Friday, 26 October 2018

Dual antiplatelet therapy after drug-eluting stent implantation
Treatment with dual antiplatelet therapy (DAPT) after percutaneous coronary intervention (PCI) is used to prevent thrombotic closure of the vessel after stent implantation and, due to high rates of stent thrombosis, treatment has been given for 12 months. But a study in The BMJ questioned this approach, particularly since the introduction of second generation drug-eluting stents which drastically reduced the risk of stent thrombosis. The non-inferiority trial, which looked at the safety of limiting DAPT for six months, enrolled 1,100 patients with STEMI aged 18 to 85 who underwent a primary PCI with the implantation of second generation drug-eluting stents and who were event free at six months. Participants were randomised 1:1 to single antiplatelet therapy (SAPT) (i.e. aspirin only) (n=432) or to DAPT (n=438) for an additional six months.
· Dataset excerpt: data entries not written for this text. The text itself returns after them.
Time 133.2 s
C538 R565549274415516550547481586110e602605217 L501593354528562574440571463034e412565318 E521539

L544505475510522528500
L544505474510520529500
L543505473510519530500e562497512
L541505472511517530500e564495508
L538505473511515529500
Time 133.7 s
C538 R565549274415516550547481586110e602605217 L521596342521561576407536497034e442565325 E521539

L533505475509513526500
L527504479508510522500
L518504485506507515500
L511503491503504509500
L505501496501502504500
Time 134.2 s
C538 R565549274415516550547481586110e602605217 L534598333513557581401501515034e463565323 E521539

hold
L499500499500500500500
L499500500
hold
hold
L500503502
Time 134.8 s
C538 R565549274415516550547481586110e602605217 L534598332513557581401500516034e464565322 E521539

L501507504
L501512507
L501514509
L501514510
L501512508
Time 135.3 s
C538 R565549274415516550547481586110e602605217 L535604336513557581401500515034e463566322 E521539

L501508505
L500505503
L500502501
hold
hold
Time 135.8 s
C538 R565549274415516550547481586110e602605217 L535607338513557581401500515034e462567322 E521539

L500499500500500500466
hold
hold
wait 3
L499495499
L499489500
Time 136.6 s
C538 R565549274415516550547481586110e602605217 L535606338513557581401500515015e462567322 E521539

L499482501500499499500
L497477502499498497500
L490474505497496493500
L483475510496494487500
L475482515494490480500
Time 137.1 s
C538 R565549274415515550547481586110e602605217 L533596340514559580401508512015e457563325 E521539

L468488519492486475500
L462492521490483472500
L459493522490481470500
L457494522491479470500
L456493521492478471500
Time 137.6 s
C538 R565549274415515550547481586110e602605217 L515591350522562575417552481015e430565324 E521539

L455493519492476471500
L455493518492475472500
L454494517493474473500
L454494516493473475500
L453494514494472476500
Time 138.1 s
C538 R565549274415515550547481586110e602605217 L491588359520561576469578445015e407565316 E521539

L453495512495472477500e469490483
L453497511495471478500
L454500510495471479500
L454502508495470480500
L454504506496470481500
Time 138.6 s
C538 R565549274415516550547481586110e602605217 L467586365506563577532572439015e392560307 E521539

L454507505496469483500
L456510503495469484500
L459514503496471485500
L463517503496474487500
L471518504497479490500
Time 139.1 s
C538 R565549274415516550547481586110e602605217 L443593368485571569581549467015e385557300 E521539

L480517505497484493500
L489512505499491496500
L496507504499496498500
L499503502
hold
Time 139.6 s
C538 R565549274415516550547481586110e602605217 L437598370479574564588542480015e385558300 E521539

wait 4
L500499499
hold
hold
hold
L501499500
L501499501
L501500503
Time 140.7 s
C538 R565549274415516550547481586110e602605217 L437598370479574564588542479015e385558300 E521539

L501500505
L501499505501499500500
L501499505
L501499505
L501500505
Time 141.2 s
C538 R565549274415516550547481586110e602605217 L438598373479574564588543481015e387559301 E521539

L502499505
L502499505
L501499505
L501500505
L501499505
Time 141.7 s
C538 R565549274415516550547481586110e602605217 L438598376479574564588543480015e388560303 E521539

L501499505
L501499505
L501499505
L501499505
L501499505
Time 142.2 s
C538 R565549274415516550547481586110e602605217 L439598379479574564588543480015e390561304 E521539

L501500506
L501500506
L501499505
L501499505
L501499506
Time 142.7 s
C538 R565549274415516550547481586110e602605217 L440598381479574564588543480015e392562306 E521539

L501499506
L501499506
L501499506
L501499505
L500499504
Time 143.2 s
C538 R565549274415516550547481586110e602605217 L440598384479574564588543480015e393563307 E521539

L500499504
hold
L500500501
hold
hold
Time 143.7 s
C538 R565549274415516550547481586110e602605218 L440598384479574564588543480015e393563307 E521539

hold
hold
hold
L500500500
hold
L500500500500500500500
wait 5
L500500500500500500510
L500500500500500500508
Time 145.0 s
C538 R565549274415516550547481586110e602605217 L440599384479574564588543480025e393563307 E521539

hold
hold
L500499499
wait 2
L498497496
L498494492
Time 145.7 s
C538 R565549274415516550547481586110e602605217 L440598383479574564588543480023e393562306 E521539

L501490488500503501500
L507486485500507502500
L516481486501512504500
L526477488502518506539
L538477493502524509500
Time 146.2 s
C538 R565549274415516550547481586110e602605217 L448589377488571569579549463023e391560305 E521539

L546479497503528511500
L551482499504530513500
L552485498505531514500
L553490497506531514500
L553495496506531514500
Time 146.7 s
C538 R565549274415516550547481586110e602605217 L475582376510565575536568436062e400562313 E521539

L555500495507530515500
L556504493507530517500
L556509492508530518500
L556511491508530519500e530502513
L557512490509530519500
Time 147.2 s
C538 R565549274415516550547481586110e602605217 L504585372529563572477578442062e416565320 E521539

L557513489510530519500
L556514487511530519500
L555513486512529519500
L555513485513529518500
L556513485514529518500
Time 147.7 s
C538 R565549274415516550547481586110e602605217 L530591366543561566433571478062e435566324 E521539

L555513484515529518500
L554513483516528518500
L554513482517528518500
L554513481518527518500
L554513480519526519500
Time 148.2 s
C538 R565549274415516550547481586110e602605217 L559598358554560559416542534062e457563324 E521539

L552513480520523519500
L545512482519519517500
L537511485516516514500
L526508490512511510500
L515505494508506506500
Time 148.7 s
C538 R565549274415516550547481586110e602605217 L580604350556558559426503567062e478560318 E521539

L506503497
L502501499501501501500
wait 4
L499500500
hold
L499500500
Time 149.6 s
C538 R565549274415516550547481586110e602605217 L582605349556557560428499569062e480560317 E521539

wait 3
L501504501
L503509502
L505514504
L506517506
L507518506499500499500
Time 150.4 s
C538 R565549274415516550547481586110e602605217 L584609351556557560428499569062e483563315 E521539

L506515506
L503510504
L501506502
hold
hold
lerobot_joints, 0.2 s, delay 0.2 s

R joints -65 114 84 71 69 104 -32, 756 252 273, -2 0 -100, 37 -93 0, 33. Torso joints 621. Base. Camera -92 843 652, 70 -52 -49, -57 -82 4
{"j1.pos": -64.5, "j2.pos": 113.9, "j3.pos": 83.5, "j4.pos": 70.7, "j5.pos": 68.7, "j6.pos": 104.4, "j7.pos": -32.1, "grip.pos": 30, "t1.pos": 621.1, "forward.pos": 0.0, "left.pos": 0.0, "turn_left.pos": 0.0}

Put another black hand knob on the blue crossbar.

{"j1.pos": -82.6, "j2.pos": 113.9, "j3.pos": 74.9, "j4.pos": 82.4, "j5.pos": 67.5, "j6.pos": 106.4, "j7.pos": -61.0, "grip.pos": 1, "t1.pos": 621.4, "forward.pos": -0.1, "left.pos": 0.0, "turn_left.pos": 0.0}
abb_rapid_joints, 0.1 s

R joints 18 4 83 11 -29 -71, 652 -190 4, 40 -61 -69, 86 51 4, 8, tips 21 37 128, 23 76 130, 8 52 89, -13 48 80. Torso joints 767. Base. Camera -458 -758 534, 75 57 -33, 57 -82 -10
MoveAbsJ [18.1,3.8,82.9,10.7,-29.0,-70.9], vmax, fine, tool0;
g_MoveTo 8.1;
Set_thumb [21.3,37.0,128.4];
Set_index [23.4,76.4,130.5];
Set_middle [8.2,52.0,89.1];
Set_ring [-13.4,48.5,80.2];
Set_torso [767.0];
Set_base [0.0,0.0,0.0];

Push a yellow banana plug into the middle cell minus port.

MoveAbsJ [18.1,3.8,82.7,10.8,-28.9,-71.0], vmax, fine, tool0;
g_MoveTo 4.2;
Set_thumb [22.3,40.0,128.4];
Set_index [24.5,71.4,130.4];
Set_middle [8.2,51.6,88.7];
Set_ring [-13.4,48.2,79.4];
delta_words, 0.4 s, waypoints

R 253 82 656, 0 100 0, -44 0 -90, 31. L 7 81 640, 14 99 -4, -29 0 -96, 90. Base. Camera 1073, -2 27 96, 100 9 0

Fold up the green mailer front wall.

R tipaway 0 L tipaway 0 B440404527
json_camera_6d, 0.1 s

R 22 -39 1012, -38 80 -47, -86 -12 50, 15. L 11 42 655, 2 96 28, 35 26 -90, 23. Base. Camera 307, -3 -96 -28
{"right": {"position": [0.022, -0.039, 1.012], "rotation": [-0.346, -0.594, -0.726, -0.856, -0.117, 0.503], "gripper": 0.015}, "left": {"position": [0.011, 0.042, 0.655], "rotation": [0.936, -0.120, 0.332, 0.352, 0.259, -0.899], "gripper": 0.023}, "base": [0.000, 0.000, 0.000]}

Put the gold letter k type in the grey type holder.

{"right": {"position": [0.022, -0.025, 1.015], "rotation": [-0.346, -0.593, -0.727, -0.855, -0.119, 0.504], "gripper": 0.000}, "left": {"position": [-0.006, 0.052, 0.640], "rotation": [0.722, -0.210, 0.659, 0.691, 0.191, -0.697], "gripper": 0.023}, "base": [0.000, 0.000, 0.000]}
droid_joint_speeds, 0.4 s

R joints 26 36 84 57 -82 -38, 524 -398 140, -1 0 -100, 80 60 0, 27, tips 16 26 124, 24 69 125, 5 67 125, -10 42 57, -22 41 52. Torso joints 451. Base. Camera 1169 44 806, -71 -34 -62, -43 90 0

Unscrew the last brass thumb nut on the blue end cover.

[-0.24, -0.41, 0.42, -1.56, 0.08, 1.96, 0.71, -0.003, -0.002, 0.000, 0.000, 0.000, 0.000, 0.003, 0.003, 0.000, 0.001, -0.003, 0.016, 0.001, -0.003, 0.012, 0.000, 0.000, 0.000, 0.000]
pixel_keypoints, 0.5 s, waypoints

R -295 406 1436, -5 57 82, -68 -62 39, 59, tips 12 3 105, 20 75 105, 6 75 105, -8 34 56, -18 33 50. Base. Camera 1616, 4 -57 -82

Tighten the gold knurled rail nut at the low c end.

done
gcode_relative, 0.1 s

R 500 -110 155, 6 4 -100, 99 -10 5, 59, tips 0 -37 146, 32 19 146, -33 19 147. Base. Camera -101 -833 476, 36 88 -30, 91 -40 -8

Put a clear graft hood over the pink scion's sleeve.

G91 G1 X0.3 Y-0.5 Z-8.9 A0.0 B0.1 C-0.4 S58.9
The primary endpoint (a composite of all-cause mortality, any myocardial infarction, revascularisation, stroke, and thrombolysis in myocardial infarction major bleeding at 18 months after randomisation) occurred in 4.8% of patients receiving SAPT versus 6.6% of patients receiving DAPT (HR 0.73, 95% CI 0.41 to 1.27). Non-inferiority was met as the upper 95% confidence interval of 1.27 was smaller than the prespecified non-inferiority margin of 1.66. The results therefore suggest shorter DAPT is safe for patients with STEMI.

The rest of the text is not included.